To speak of “where I’m led” and “promptings” and “God is so big and can lead me anywhere” is only OK where it does not depart from God’s Word. I’ve been clear that a woman is free to do much, to use her gifts, and even to work another job, and yes, to leave the house, all interrelated to her season of life. But where the “leading” takes her away from giving herself to the needs of her family first (emotional, physical and spiritual), which is clear from Scripture, she is in error.

Another “tactic” I see (sorry to speak so candidly but I think it’s so important that if we have these discussions to be soundly biblical and avoid using terms that purposely stir the emotions) is using phrases like, “so I venture out beyond my house, overcoming my fears; fears of the world consuming my kids, or me.” You are inadvertently asserting that those of us who believe God has called women to be full time at home are fearful. Which is ludicrous. I fear one thing: the Lord. As in, “The fear of the Lord is the beginning of wisdom.” and “Blessed are those who fear the Lord.” It’s a derogatory remark, much like many that have fueled disdain for the role of women at home.

Choosing to “trust Him and believe” doesn’t negate my desire to obey Him. In fact, it’s that very stance that allows me peace and freedom as I serve Him here. And I do believe, of course, that we are free to minister anywhere; I just don’t believe that freedom dictates that we leave our duties of home and family to do it. God’s Word is honored, not blasphemed, (Titus 2) when we follow it. (I know your interpretation of that Scripture is different from mine, but I haven’t been convinced it is correct.)

Freedom, YES! It’s ours. But our responsibility to our family comes first. Period. Scripture is abundantly clear. Not my fulfillment, not my gifts, not my happiness, not even my freedom can trump what I have been given to do.

I should say a word about different seasons. I believe women are more or less free to “venture out” according to seasons of life where demands of the family are different. Those are areas of freedom husbands and wives can decide on. I’m not intending to split hairs about when a woman can work outside the home, if ever, etc.

The original intent of the post was to say that a woman, devoted to her husband, children and home is to be celebrated. But I think you have found, like secular feminists, that it’s difficult to have it both ways. I hear your subtle tearing down of the role. It seems impossible to extol both places. And to clarify, as I haven’t in a while, I’m not for making women who really feel they must work, feel like less. I’m for finding ways for them to be FREED to fulfill their role to their families without the double burden. But we lie to women to say that “every option under the sun is equally valid and will yield the same results.” We need to be saying that a family who has a full-time, devoted mom and wife generally fares better than if they don’t, without feeling ashamed or being thrown under the bus. That’s good for society. That’s why the Bible celebrated it.

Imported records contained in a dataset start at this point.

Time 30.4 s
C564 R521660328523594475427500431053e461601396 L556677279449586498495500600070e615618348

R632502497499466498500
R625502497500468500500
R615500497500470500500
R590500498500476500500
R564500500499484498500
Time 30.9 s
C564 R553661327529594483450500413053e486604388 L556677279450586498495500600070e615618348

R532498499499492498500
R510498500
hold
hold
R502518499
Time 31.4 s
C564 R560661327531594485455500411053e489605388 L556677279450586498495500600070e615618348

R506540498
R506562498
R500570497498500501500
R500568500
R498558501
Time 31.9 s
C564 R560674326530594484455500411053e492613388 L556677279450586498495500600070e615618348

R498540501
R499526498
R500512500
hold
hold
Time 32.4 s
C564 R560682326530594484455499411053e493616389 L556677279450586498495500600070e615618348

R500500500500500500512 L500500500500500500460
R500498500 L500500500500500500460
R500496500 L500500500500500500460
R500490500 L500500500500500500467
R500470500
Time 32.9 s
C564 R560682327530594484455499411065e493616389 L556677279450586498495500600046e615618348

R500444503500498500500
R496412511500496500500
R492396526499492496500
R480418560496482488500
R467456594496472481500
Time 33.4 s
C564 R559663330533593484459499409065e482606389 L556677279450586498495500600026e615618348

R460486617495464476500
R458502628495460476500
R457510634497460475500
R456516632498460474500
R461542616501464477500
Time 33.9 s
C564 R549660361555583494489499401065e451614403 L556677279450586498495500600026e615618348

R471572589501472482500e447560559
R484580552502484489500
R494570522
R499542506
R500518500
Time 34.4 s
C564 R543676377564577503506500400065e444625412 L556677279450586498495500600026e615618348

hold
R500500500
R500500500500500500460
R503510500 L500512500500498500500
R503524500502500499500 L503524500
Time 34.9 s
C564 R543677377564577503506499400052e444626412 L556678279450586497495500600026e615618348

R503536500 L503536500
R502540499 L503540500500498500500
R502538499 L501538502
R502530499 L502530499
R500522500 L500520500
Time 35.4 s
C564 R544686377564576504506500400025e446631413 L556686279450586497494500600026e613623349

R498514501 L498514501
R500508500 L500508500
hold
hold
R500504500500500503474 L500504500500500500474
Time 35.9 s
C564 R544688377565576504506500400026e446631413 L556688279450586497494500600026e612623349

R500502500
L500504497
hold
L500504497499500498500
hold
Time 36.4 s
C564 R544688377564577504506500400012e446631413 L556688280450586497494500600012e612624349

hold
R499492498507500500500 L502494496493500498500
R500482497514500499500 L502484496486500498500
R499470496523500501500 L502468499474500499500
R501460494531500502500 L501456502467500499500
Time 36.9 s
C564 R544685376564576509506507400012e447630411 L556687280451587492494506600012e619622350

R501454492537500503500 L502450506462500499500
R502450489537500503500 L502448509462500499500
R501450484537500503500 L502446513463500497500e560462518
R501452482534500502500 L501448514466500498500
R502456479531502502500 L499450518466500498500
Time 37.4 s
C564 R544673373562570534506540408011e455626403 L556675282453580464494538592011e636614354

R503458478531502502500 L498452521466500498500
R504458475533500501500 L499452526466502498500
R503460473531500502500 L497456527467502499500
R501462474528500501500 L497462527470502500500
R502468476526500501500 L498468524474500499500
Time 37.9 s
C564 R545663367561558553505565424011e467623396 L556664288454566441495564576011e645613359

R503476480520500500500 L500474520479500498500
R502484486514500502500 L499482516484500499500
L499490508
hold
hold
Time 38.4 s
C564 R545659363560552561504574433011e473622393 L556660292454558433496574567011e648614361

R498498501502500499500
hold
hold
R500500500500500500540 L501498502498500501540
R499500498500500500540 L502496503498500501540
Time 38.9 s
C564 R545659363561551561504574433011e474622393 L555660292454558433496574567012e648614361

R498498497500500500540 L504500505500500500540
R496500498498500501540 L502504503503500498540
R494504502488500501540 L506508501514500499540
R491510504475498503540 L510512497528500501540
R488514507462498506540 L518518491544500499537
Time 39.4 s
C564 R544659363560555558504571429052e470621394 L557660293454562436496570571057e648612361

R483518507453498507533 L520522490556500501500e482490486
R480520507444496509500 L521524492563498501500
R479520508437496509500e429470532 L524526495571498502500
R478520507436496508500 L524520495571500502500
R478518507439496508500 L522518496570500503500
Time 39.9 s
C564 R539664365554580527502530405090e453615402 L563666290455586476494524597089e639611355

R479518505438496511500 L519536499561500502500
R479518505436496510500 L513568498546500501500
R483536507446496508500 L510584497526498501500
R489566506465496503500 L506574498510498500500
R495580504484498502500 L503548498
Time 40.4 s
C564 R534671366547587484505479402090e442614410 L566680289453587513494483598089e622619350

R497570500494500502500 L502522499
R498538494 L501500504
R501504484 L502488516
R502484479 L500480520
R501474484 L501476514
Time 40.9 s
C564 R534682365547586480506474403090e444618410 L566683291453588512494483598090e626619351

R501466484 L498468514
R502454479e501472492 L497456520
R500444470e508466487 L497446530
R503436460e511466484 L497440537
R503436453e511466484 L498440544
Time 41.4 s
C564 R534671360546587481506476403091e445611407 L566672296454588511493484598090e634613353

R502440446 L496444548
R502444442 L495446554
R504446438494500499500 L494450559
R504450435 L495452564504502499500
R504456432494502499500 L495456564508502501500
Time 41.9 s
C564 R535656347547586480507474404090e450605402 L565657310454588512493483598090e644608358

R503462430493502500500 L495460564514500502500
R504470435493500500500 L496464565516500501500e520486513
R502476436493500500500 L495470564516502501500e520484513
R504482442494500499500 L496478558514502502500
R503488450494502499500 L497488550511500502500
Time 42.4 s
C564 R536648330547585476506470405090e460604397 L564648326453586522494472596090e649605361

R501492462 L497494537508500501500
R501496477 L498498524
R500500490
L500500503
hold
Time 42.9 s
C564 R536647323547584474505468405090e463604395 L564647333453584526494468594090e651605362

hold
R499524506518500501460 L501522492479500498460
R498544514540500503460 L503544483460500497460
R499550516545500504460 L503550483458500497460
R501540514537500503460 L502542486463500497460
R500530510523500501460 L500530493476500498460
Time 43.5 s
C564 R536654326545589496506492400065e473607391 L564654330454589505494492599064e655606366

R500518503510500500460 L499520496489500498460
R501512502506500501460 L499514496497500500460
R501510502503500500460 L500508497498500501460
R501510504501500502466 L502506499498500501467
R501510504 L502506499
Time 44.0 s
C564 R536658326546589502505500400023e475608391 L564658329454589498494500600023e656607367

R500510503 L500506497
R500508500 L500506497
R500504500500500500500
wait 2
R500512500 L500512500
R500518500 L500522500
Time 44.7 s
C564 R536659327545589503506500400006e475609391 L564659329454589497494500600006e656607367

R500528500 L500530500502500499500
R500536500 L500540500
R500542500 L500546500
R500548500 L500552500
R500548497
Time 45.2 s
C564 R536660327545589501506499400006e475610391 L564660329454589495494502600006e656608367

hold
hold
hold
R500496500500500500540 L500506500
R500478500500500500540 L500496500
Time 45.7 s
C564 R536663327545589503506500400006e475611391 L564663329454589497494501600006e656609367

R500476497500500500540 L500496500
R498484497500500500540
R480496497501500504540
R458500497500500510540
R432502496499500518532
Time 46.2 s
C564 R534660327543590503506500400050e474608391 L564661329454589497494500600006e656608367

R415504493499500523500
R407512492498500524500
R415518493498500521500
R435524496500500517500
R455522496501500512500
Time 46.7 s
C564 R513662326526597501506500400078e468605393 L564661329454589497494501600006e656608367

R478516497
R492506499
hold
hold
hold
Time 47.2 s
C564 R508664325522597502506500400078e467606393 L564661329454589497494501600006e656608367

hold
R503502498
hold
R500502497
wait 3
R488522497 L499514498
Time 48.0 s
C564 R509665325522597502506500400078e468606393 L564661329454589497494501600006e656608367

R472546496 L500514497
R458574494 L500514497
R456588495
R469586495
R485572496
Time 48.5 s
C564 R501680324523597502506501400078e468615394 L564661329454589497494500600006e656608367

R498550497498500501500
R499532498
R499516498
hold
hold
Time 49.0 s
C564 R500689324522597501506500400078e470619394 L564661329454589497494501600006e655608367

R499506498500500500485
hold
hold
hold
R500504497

And for the record, I am for STRONG women. For women having a voice, both in the home, at church, in society. I do not hold the ideology of mealy-mouthed women who have nothing to do but laundry and have no voice but “yes sir.” Regardless of what I’ve been accused of. Felt like I needed to stick that out there. 😉

K October 2, 2014 - 6:10 pm

Your passion will remain an inspiration, but on many points, our paths diverge.

Kelly Crawford October 2, 2014 - 10:09 pm

Thank you. And I agree, we diverge.

6 arrows October 2, 2014 - 6:47 pm

Well-stated (and Biblical) arguments, Kelly.